VMware vDefend Firewall VMware vDefend Firewall with Advanced Threat Prevention

Issue/Introduction

Symptoms:

  • You are running NSX Application Platform (NAPP) version 3.2.1, 4.0.1, or 4.1.1 and Intelligence UI displays an alarm indicating high persistent storage similar to
    "The disk usage of Data Storage service is above the high threshold value of 75%."  

   

Note that the high persistent storage might be due to multiple factors such as:
- Customer has high data volume
- NAPP Cluster has infra issues
- Repeated indexing data failures
The repeated reindexing failures might be due to a known issue outlined in the Cause section. The optional diagnostic steps are only recommended to advanced users if they want to pinpoint the issue described in the Cause section. However, we suggest all users apply the following patch to either fix the issue or prevent it from happening as the patch will be incorporated in the next release.





------------------------------------ Optional steps-------------------------------------------

To pinpoint the cause, while it is not necessary for all users, some users can skip this and directly apply the workaround in step 4:

  • In the manager host, use this command login to the coordinator pod:

    napp-k exec -it $(napp-k get pods | grep druid-coordinator | awk '{print $1}') -- bash
  • Use this command to list the last 10 'index' task statuses, and use your favorite JSON viewer or this online-json-viewer to format it. It is going to be a list of task JSON object, check the status of each task. If they are repeatedly failing, that means the disk-usage-high issue is caused by not compacting existing data.

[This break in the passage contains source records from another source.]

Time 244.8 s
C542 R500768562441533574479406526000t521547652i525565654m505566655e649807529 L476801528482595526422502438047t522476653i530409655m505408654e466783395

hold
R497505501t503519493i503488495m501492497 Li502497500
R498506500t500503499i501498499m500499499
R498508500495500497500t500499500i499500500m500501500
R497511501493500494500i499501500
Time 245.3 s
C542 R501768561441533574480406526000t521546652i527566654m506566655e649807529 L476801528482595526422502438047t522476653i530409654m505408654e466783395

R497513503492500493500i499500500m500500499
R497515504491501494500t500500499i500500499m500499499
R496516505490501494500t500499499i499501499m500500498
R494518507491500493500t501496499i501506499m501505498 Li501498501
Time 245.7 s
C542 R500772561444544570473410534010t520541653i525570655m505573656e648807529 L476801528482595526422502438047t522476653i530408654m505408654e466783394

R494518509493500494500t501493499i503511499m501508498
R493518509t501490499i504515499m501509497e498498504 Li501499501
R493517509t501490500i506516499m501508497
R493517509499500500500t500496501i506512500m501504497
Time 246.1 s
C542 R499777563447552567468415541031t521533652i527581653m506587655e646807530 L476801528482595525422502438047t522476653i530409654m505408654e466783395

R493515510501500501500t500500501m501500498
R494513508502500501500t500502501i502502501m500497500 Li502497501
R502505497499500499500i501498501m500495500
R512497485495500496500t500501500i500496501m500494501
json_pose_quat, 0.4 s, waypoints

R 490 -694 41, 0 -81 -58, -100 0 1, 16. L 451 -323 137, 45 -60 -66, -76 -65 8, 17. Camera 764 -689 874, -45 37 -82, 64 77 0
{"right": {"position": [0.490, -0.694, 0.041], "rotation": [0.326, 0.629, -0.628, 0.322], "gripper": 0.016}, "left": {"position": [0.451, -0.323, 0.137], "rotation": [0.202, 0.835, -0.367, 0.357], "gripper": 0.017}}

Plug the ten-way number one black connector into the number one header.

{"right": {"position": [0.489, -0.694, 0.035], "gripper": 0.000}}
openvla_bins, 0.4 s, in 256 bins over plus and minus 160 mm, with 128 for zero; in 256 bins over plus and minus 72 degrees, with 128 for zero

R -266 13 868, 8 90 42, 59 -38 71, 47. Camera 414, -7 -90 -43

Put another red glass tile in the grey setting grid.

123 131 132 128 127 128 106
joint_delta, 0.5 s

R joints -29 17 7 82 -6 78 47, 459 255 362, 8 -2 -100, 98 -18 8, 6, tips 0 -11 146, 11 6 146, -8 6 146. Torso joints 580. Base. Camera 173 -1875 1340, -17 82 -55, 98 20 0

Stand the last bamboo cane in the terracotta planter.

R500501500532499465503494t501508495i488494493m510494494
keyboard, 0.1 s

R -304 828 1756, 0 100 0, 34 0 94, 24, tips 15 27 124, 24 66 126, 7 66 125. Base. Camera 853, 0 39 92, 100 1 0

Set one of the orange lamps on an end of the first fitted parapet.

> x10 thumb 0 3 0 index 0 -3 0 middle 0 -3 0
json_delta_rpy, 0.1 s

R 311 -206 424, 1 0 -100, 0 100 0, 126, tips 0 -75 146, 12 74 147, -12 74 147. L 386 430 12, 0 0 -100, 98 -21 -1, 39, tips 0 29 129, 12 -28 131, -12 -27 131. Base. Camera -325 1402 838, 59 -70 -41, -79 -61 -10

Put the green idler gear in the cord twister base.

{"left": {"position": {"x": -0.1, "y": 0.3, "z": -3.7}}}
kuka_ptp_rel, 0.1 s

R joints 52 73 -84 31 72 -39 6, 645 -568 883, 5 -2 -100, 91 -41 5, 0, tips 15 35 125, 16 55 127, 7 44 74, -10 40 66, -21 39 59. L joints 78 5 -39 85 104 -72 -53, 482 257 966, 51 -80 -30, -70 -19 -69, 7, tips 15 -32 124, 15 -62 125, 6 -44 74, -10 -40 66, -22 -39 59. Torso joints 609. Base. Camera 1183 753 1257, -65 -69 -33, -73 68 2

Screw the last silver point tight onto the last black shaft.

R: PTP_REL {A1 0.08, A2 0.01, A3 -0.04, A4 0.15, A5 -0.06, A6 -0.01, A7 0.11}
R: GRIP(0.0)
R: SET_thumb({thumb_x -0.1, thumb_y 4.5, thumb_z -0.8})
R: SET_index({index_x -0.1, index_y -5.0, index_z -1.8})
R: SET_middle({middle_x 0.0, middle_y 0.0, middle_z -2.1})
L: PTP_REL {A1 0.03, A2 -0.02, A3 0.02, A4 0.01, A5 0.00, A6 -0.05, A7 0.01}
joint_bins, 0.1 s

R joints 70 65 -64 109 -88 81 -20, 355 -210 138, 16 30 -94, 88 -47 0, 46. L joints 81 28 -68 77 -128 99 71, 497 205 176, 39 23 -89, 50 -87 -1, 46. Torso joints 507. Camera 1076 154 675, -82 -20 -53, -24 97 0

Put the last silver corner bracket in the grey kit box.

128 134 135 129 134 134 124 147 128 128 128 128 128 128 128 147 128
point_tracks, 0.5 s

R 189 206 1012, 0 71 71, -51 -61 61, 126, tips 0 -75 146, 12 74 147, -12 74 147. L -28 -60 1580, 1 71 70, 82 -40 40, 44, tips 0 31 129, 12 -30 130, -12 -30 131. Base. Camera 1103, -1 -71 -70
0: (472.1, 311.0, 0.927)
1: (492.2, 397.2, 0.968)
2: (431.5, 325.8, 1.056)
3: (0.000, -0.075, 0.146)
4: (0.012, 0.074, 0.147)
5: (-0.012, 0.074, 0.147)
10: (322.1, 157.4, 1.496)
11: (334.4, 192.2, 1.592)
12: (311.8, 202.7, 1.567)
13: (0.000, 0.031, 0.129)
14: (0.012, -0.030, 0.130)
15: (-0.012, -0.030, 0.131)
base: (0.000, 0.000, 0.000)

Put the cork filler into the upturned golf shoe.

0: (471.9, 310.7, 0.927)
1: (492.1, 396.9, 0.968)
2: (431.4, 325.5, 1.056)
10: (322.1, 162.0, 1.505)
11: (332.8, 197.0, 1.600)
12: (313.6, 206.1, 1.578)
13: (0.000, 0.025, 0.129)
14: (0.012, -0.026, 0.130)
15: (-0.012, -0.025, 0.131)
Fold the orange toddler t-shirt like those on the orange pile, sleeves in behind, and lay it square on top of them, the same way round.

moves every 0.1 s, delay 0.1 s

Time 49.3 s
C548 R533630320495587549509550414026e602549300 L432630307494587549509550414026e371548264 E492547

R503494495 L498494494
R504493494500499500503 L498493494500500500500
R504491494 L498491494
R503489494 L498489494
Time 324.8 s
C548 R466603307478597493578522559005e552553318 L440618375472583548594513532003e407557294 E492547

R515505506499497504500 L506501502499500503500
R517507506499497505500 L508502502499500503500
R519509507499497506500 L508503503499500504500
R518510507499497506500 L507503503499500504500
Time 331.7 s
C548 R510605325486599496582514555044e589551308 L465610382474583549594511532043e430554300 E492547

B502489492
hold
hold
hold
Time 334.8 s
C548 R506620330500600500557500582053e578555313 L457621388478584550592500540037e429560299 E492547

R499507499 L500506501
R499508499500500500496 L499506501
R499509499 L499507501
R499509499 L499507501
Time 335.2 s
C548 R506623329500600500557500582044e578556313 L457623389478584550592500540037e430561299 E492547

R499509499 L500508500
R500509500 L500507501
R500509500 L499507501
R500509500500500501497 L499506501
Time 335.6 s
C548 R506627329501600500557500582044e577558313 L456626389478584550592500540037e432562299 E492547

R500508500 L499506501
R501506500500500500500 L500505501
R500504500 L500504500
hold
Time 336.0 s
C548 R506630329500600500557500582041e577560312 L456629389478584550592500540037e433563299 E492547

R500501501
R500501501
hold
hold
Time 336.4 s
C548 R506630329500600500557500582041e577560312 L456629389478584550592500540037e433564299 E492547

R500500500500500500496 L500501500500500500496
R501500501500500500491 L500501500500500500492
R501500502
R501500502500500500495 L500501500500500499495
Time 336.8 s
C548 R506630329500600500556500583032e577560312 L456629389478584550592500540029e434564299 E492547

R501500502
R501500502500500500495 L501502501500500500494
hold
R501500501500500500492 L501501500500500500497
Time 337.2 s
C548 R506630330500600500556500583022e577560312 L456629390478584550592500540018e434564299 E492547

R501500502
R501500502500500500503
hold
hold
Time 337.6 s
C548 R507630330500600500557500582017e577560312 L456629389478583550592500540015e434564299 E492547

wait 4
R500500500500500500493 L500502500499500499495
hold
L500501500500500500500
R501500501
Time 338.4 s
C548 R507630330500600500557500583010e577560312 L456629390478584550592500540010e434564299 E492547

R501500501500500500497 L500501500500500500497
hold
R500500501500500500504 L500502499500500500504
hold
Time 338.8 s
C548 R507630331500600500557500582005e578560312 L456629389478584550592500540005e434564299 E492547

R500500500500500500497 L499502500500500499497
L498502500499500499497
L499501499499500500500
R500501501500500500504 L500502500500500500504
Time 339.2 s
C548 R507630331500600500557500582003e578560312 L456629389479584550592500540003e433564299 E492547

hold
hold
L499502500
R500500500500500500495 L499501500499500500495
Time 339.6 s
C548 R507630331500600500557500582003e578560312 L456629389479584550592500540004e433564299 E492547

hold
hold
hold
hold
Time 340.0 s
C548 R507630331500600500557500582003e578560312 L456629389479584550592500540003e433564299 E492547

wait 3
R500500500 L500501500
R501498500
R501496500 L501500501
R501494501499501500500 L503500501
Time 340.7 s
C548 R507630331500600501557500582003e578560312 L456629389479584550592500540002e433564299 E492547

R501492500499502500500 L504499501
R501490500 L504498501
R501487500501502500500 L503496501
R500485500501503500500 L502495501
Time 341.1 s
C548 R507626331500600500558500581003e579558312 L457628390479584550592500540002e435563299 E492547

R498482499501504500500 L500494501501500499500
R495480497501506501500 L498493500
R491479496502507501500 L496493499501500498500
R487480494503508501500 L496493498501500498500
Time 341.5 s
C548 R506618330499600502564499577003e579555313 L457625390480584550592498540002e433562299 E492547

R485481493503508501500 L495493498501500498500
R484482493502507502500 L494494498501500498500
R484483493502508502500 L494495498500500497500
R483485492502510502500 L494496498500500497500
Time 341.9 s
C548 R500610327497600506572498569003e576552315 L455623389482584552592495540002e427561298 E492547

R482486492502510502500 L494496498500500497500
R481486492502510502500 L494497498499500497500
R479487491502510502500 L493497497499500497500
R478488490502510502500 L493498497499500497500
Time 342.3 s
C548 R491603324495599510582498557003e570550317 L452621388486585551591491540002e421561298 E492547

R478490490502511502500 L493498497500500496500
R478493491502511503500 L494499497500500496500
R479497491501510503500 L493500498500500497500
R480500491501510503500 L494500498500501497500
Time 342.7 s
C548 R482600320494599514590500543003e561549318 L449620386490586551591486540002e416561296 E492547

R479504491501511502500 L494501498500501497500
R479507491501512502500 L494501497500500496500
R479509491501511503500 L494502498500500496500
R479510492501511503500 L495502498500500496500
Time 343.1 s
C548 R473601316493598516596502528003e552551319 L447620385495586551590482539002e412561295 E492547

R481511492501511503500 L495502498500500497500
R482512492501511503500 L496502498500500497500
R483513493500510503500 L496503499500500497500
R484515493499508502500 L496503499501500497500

    curl --insecure -XGET -H "Content-type: application/json" 'https://localhost:8281/druid/indexer/v1/tasks?type=index&max=10'
     
    sample output:
    [{"id":"index_correlated_flow_oaffjogi_2024-02-26T19:00:06.973Z","groupId":"index_correlated_flow_oaffjogi_2024-02-26T19:00:06.973Z","type":"index","createdTime":"2024-02-26T19:00:06.974Z","queueInsertionTime":"1970-01-01T00:00:00.000Z","statusCode":"SUCCESS","status":"SUCCESS","runnerStatusCode":"NONE","duration":10257,"location":{"host":"192.168.145.5","port":-1,"tlsPort":8104},"dataSource":"correlated_flow","errorMsg":null}]
  • Find any recent failed task based on the 'createdTime' field in the list, and use the following command to get the payload of the task. Replace the "<taskId>" with the 'id' field value from the previous result. Users can use JSON viewer to parse the payload like the sample below. If the "granularitySpec.segmentGranularity" is "DAY", the expected "ioConfig.inputSource.interval" is 1 day. Likewise, If the "granularitySpec.segmentGranularity" is "WEEK", the expected "ioConfig.inputSource.interval" is 7 day. If users see the interval greater than the expected value, it means the reindexing task is consuming too much data at a time, and will likely to fail. Note: "granularitySpec.segmentGranularity" is other value than "DAY" and "WEEK", check the payload of another "<taskId>" until a daily or weekly task is found.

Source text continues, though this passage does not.